- Based on: character created by Leslie Charteris
- Written by: Leslie Charteris
- Directed by: Paolo Barzman
- Starring: Simon Dutton Morgan Brittany Jerry Di Giacomo
- Country of origin: Australia
- Original language: English

Production
- Producer: Muir Sutherland
- Running time: 100 minutes
- Production company: Taffner Ramsay-Templar Productions

Original release
- Network: Seven Network
- Release: 1990

= The Saint: The Big Bang =

The Saint: The Big Bang is a 1990 TV film featuring Simon Dutton as Simon Templar, the crimefighter also known as The Saint.

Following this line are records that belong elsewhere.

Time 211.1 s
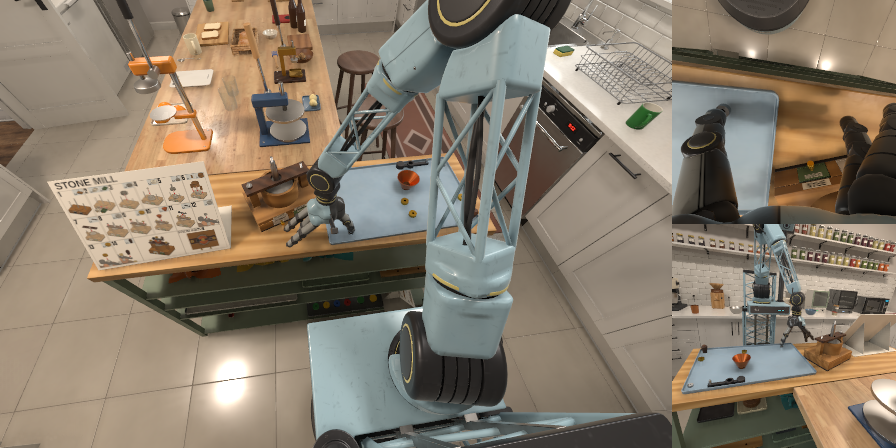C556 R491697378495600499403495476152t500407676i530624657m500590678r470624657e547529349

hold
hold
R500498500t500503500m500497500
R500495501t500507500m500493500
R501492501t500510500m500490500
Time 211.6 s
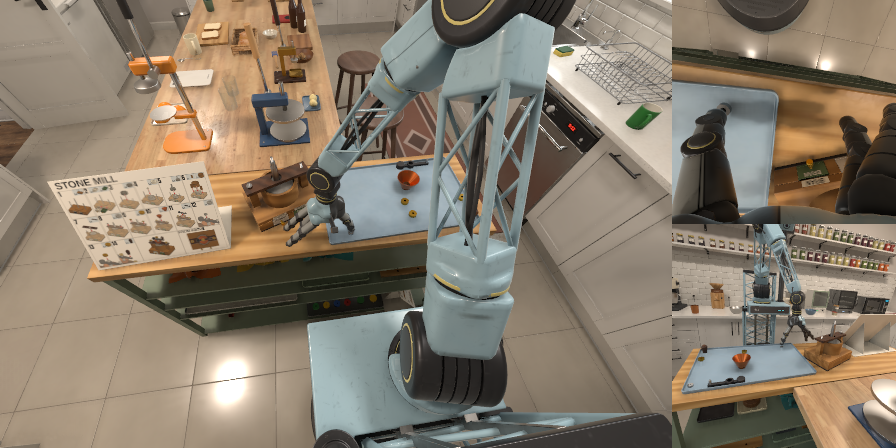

It was one of a series of Saint films produced in Australia and broadcast as part of the syndicated series Mystery Wheel of Adventure.

==Plot==
The Saint teams up with a newspaper woman to explore the deaths surrounding a corporate takeover.

==Cast==
- Simon Dutton as Simon Templar
- Morgan Brittany as Verity Chase
- Jerry Di Giacomo as Robert Demoyne
- Jean-Claude Dauphin as Rémy Blancpain

==Production==
This movie was one of six 100-minute TV films, all starring Simon Dutton made for London Weekend Television (LWT) in the United Kingdom, it was postponed due to poor ratings, but went out as part of The Mystery Wheel of Adventure in the United States:
  - The Saint: The Brazilian Connection (2 September 1989)
  - The Saint: The Blue Dulac (9 September 1989)
  - The Saint: The Software Murders (4 August 1990)
  - The Saint in Australia (14 July 1990)
  - The Saint: Wrong Number (21 July 1990)

===Broadcast===
The film was broadcast on 28 July 1990.